Skip to main content

Schema Change

Schema changes in a database are particularly important. In a production environment, we may undergo table schema changes every few weeks or months. Since stream processing systems are often used as downstream systems for database systems, how to respond to upstream database schema changes is a common issue for stream processing systems.

RisingWave itself is a stream processing system and a database. Therefore, it not only needs to consider how to handle upstream database schema changes but also how its own schema can change. As a downstream system, RisingWave allows users to manually specify the required columns when synchronizing tables from the upstream system. Therefore, it does not automatically sync upstream database schema changes; these changes need to be manually made using the ALTER TABLE syntax.
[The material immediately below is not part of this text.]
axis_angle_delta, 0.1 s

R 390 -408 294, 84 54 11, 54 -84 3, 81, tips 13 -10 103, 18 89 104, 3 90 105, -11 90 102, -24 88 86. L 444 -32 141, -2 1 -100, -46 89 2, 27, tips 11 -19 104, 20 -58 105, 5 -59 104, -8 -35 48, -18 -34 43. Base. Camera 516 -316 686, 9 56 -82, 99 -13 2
To better understand how RisingWave handles schema changes, let's assume a RisingWave instance with an upstream PostgreSQL database. RisingWave connects and synchronizes a table from the PostgreSQL database using the Change Data Capture (CDC) method. This table is named table_pg in PostgreSQL and table_rw in RisingWave. We then create a materialized view mv_rw on table_rw.

Adding a Column

To avoid data loss with the newly added column, users need to first add the column to table_rw and optionally set its default value for all historical data. Then, after adding the column to table_pg, new data can be imported.
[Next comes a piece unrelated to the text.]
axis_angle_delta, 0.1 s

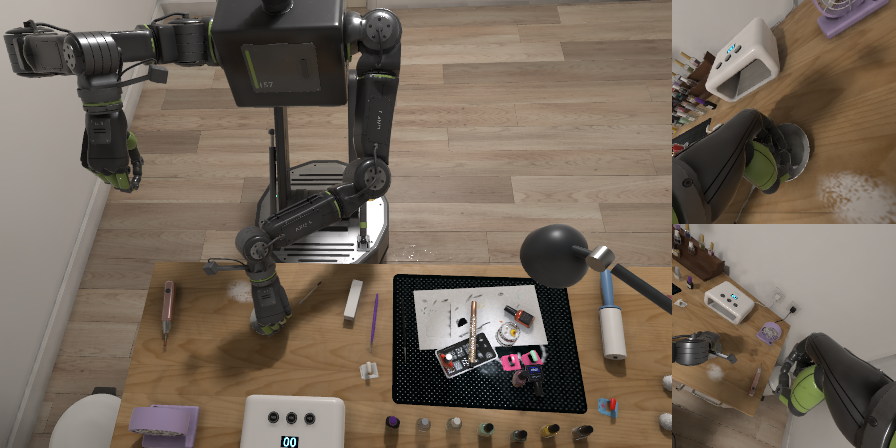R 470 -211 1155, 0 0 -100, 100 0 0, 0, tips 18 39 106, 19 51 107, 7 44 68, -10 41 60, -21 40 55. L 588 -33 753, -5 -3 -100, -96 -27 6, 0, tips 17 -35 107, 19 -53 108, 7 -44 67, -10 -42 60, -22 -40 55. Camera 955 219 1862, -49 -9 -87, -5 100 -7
Existing materialized views in RisingWave, such as mv_rw, and other stream tasks, will not automatically update to reference this newly added column. Users must create new materialized views or stream tasks to reference it. In the future, RisingWave plans to support online query changes for materialized views, giving users the opportunity to avoid rebuilding these stream tasks.

Dropping a Column

Users can drop the column from table_rw and table_pg in any order.
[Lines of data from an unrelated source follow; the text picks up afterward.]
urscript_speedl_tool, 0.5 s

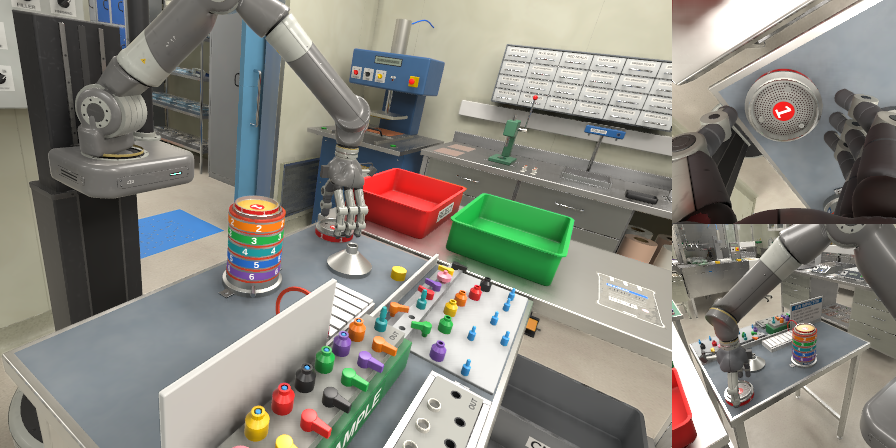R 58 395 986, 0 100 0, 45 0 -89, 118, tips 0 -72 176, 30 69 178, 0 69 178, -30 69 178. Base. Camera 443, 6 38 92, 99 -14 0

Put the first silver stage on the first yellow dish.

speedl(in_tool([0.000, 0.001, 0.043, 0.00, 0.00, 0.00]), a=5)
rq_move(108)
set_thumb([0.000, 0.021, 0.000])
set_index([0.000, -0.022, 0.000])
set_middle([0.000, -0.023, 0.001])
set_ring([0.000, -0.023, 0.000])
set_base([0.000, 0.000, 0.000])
If the column is referenced by any materialized view or stream task (e.g., mv_rw), requests to drop the column from table_rw will be denied. Users need to remove all references to the column in stream tasks before they can drop it from table_rw. Another option is to not remove the column from table_rw, in which case, all subsequent records will automatically have that column filled with NULL, without affecting the operation of existing materialized views and stream tasks.